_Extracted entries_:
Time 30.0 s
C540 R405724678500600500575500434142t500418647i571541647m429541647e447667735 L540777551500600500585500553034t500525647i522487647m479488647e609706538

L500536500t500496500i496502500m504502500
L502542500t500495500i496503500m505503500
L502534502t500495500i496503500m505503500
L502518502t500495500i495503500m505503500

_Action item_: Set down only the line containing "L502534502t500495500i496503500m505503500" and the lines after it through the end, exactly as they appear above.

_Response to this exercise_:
L502534502t500495500i496503500m505503500
L502518502t500495500i495503500m505503500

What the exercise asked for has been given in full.